61684 376 23 106 38695633 1 0 0 -1 /C/Program Files (x86)/ 16704 root;TrustedInstaller#NT:SERVICE root;TrustedInstaller#NT:SERVICE 0 1407331175 1407331175 1247541608
8634 416 13 86 574126 1 0 0 -1 /E/KYCImages/ 16832 root;kycfinal#CGKYCAPP03 root;None#CGKYCAPP03 0 1406018846 1406018846 1352415392
60971 472 22 86 38613076 1 0 0 -1 /E/KYCwebsvc binaries/ 16832 root;kycfinal#CGKYCAPP03 root;None#CGKYCAPP03 0 1390829495 1390829495 1353370744
1 416 10 86 1 1 0 0 -1 /E/KycApp/ 16832 root;kycfinal#CGKYCAPP03 root;None#CGKYCAPP03 0 1411465772 1411465772 1351291187
Now I am using below code:
awk 'BEGIN{FPAT = "([^ ]+)|(\"[^\"]+\")"}{print $10}' | awk '$1!~/^\/\./' | sort -u | sed -e 's/\,//g' | perl -p00e 's/\n(?!\Z)/;/g' filename
I am getting this output
/C/Program;/E/KycApp/;/E/KYCImages/;/E/KycServices/;/E/KYCwebsvc
However I need to start the output from $10 till "/" is again encountered, basically I want to ignore any spaces from column 10 till "/" is encountered.
Is it possible?
Desired output is
/C/Program Files (x86)/;/E/KycApp/;/E/KYCImages/;/E/KycServices/;/E/KYCwebsvc binaries/
With single gawk:
awk 'BEGIN{ FPAT="/[^/]+/[^/]+/"; PROCINFO["sorted_in"]="#ind_str_asc"; IGNORECASE = 1 }
{ a[$1] }END{ for(i in a) r=(r!="")? r";"i : i; print r }' filename
The output (without /E/KycServices/; - cause it's not within your input):
/C/Program Files (x86)/;/E/KycApp/;/E/KYCImages/;/E/KYCwebsvc binaries/
try following too in single awk.
awk '{match($0,/\/.*\//);VAL=VAL?VAL ORS substr($0,RSTART,RLENGTH):substr($0,RSTART,RLENGTH)} END{num=split(VAL, array,"\n");for(i=1;i<=num;i++){printf("%s%s",array[i],i==num?"":";")};print""}' Input_file
Will add non-one liner form of solution with explanation too shortly.
EDIT1: Adding non-one liner form of solution successfully too now.
awk '{
match($0,/\/.*\//);
VAL=VAL?VAL ORS substr($0,RSTART,RLENGTH):substr($0,RSTART,RLENGTH)
}
END{
num=split(VAL, array,"\n");
for(i=1;i<=num;i++){
printf("%s%s",array[i],i==num?"":";")
};
print""
}
' Input_file
EDIT2: Adding explanation of code in non-one liner form of solution too now.
awk '{
match($0,/\/.*\//); ##Using match functionality of awk which will match regex to find the string in a line from / to \, note I am escaping them here too.

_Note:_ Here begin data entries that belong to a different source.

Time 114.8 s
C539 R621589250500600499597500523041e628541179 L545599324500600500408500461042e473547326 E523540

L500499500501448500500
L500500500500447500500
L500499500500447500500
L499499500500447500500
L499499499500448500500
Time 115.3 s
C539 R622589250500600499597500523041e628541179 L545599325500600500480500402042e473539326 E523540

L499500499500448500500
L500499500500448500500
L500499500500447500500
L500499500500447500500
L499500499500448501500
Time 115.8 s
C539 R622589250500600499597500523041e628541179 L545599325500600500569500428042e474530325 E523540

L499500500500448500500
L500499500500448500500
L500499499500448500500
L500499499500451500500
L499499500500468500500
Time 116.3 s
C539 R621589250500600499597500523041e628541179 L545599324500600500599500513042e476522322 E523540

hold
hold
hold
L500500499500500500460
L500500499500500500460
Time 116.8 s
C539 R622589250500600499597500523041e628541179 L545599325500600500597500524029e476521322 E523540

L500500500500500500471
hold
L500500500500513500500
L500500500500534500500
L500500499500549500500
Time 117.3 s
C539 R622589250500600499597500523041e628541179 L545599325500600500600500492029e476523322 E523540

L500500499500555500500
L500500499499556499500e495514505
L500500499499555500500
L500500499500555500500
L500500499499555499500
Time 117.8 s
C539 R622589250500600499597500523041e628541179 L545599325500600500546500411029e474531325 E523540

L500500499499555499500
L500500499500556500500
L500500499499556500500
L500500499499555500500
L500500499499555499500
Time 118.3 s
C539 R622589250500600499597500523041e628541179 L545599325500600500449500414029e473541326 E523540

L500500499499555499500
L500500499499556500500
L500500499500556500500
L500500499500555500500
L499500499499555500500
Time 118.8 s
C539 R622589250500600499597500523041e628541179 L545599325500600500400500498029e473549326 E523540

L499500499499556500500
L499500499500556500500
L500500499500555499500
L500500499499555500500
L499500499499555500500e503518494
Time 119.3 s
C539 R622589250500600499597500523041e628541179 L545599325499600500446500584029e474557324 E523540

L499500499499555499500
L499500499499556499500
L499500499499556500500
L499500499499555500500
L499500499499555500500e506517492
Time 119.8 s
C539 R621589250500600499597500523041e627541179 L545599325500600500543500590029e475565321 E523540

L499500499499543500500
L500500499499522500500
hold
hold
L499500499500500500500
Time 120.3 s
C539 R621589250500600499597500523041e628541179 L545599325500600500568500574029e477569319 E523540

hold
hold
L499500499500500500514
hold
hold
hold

VAL=VAL?VAL ORS substr($0,RSTART,RLENGTH):substr($0,RSTART,RLENGTH) ##creating a variable named VAL here which will concatenate its own value if more than one occurrence are there. Also RSTART and RSTART are the variables of built-in awk which will be having values once a match has TRUE value which it confirms once a regex match is found in a line.
}
END{ ##Starting this block here.
num=split(VAL, array,"\n");##creating an variable num whose value will be number of elements in array named array, split is a built-in keyword of awk which will create an array with a defined delimiter, here it is new line.
for(i=1;i<=num;i++){ ##Starting a for loop here whose value will go till num value from i variable value 1 to till num.
printf("%s%s",array[i],i==num?"":";") ##printing the array value whose index is variable i and second string it is printing is semi colon, there a condition is there if i value is equal to num then print null else print a semi colon.
};
print"" ##print NULL value to print a new line.
}
' Input_file ###Mentioning the Input_file here.